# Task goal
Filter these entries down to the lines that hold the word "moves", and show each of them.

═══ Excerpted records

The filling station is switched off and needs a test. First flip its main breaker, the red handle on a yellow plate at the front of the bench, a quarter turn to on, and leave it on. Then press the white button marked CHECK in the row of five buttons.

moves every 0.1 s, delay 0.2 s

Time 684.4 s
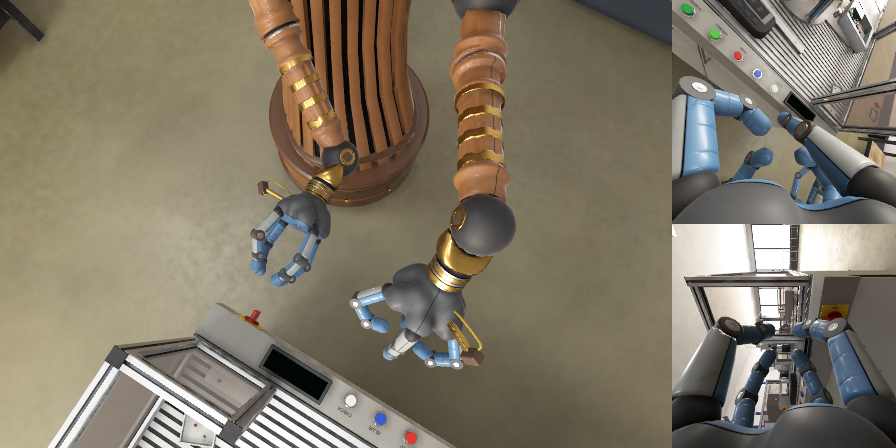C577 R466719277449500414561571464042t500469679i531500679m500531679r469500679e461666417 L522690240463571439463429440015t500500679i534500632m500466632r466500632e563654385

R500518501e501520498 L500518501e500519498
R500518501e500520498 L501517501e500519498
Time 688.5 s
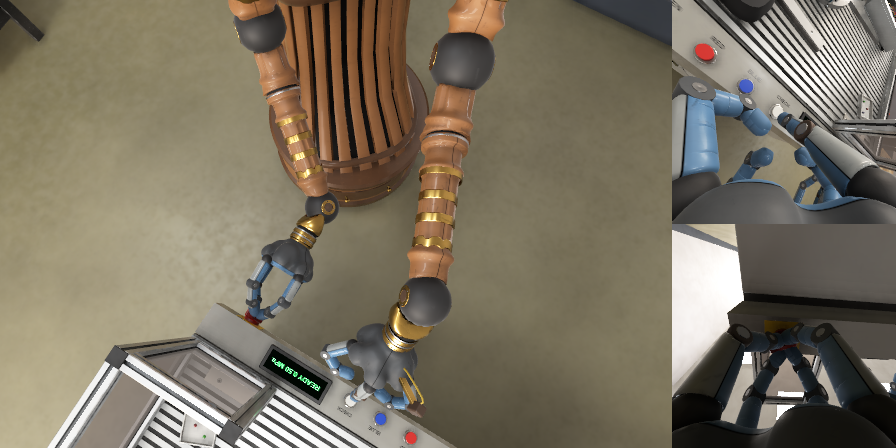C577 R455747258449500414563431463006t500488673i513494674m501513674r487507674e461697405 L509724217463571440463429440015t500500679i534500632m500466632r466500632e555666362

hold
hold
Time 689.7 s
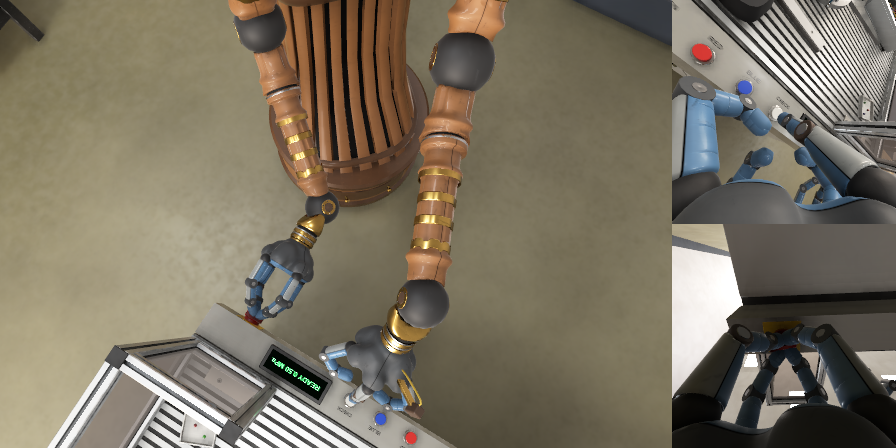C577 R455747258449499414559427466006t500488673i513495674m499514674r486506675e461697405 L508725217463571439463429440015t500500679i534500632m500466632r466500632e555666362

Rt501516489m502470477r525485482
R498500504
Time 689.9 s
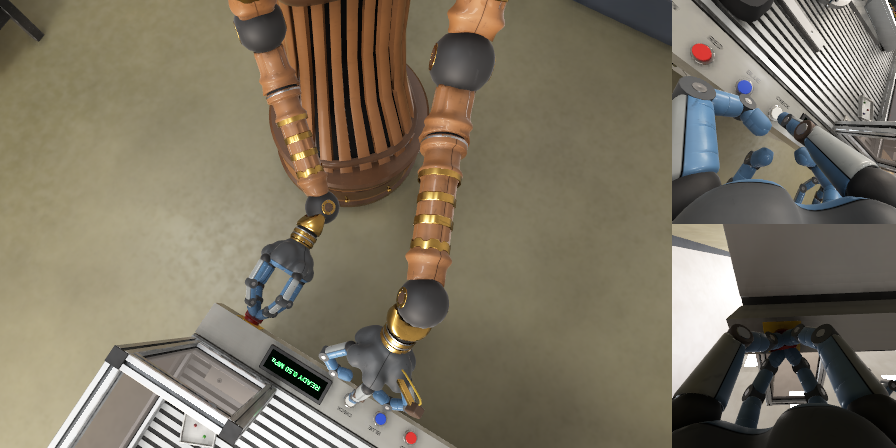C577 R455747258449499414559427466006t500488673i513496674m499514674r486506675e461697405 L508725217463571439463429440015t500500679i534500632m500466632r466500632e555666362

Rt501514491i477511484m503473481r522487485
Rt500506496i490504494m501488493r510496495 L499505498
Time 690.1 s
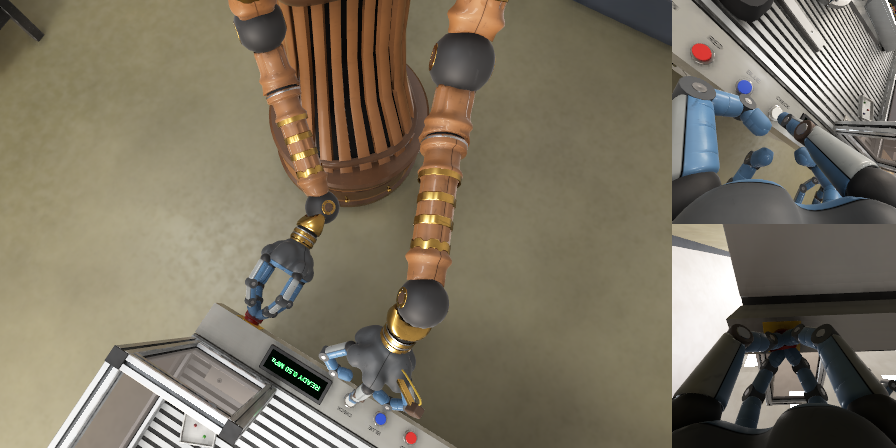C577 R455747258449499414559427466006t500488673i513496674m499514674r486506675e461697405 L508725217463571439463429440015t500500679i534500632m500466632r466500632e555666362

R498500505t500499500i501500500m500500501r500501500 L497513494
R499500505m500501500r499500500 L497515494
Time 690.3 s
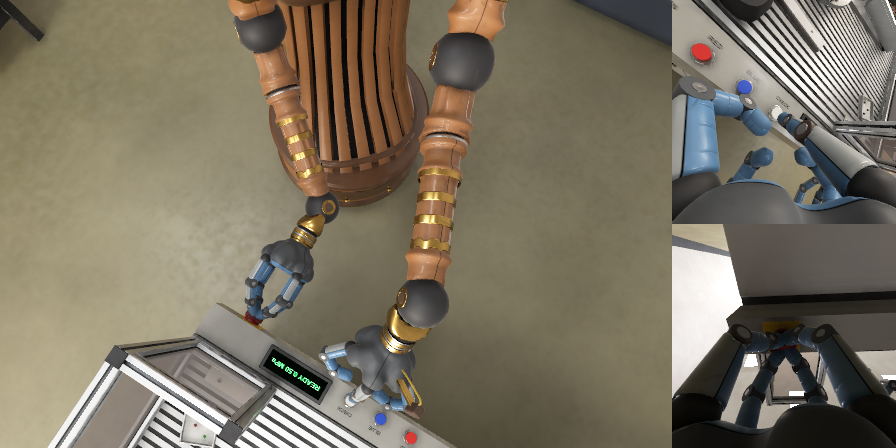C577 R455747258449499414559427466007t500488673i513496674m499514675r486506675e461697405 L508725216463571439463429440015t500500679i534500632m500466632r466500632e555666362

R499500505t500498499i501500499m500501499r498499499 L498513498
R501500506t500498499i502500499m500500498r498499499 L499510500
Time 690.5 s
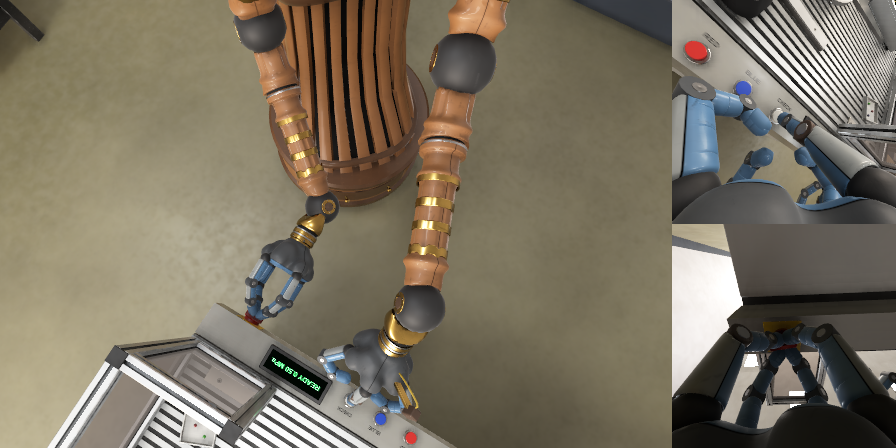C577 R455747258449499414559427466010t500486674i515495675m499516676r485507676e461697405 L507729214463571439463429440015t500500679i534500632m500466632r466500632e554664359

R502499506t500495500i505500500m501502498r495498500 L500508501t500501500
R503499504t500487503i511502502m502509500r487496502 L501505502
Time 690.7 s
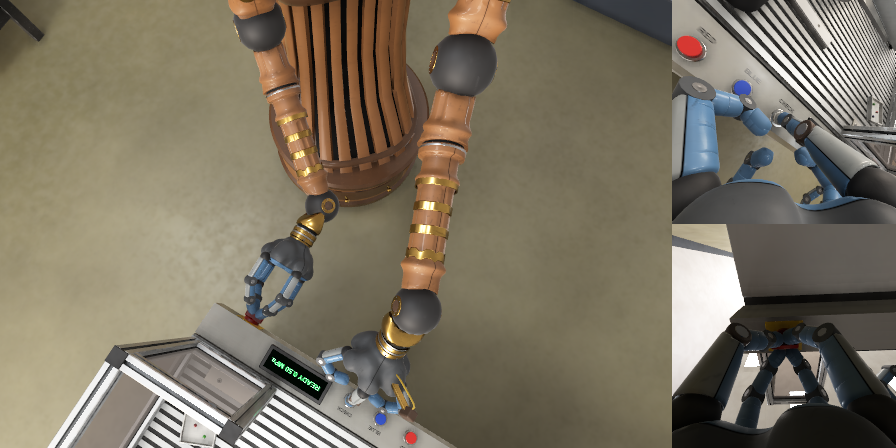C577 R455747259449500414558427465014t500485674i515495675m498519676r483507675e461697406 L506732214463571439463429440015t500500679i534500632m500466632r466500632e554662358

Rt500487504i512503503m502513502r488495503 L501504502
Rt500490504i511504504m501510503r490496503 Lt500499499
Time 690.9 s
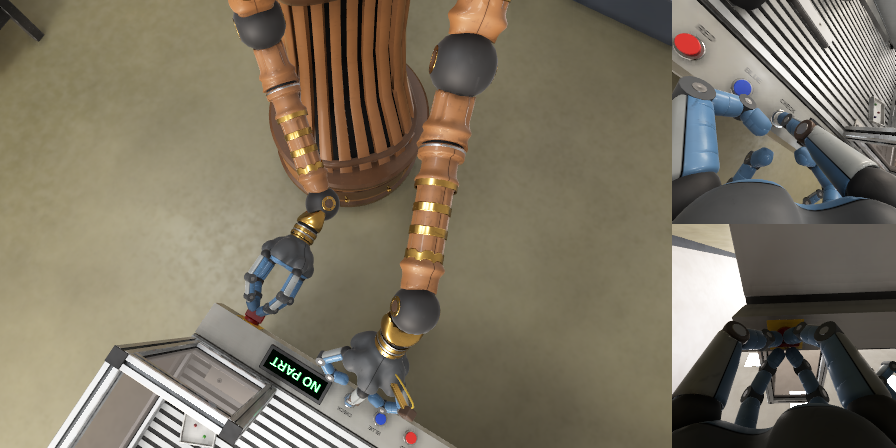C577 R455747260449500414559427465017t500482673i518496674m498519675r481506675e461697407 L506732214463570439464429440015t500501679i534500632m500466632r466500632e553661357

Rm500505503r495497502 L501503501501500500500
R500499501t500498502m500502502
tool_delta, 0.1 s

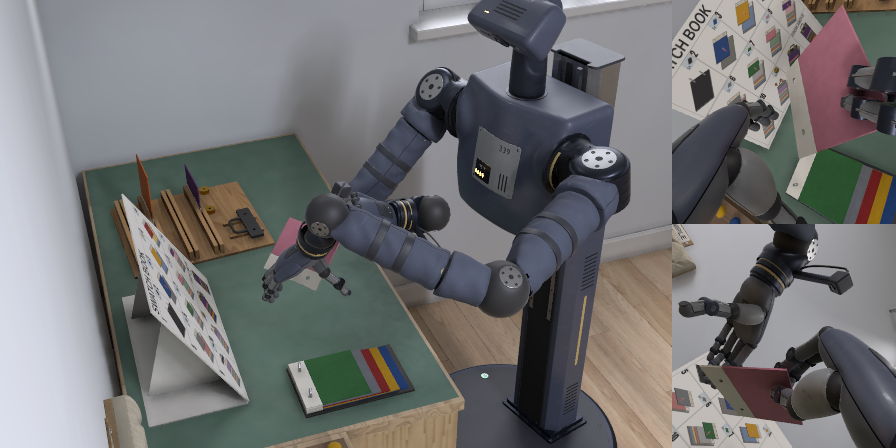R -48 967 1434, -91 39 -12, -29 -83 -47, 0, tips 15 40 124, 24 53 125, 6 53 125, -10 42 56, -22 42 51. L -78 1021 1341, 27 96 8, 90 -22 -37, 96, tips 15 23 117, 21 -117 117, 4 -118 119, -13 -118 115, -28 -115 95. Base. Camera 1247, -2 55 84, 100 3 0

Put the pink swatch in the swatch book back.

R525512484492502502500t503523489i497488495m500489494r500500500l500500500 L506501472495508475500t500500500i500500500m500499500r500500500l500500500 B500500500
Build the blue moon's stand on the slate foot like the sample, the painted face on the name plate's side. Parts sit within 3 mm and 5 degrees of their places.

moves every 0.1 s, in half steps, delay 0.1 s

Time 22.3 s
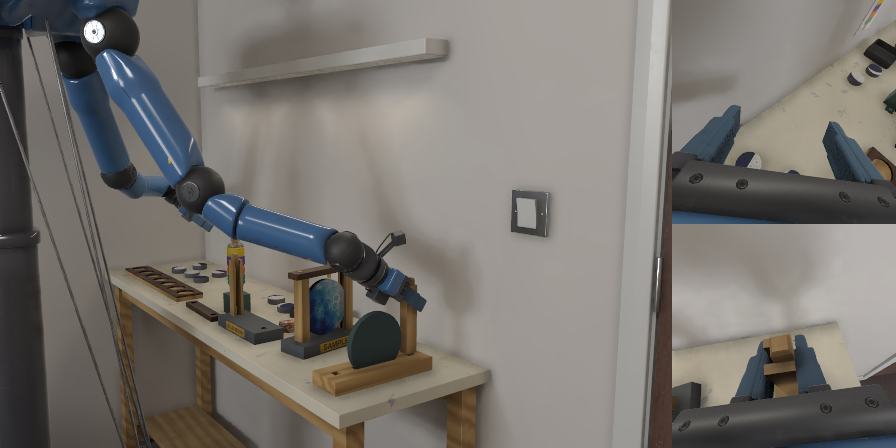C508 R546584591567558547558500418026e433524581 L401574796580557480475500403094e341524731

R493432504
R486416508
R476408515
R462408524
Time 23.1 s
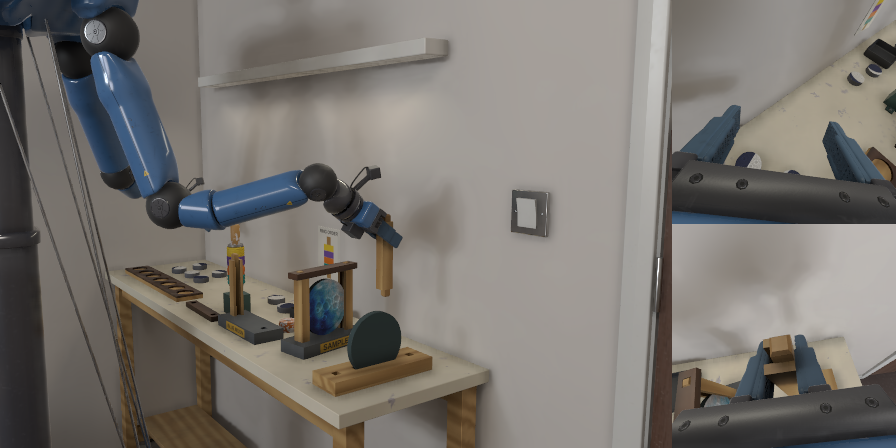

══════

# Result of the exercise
moves every 0.1 s, delay 0.2 s
moves every 0.1 s, in half steps, delay 0.1 s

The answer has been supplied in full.